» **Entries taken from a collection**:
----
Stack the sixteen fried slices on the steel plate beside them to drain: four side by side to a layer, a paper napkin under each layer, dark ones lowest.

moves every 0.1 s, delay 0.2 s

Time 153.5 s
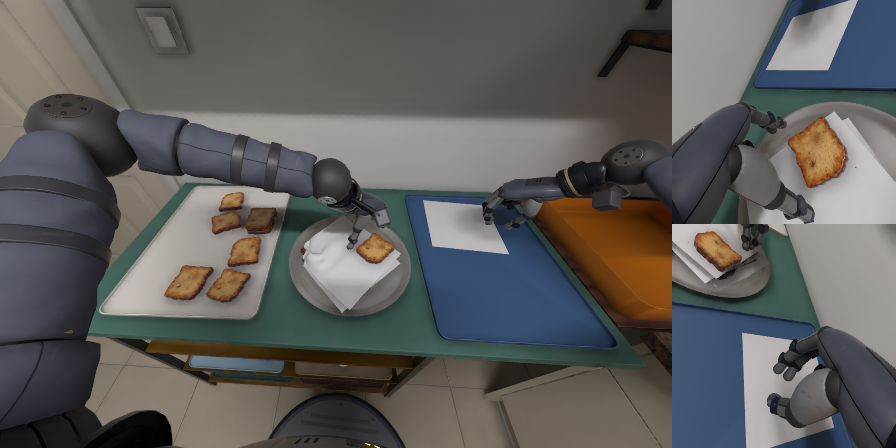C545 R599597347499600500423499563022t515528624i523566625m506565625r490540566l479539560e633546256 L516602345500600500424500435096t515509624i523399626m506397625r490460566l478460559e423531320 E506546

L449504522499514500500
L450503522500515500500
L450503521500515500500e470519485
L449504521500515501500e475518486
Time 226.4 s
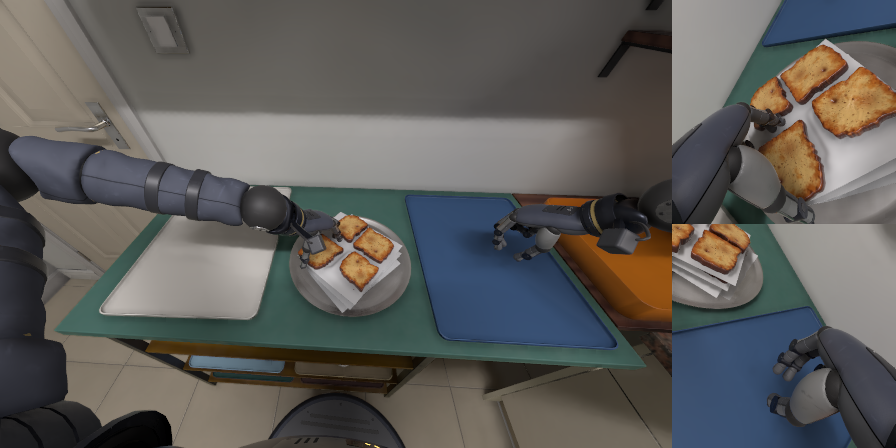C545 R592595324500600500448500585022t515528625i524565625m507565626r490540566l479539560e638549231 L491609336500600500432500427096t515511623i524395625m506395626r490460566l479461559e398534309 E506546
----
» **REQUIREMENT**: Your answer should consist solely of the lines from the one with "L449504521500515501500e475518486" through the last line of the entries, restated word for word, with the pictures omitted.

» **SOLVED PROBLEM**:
L449504521500515501500e475518486
Time 226.4 s
C545 R592595324500600500448500585022t515528625i524565625m507565626r490540566l479539560e638549231 L491609336500600500432500427096t515511623i524395625m506395626r490460566l479461559e398534309 E506546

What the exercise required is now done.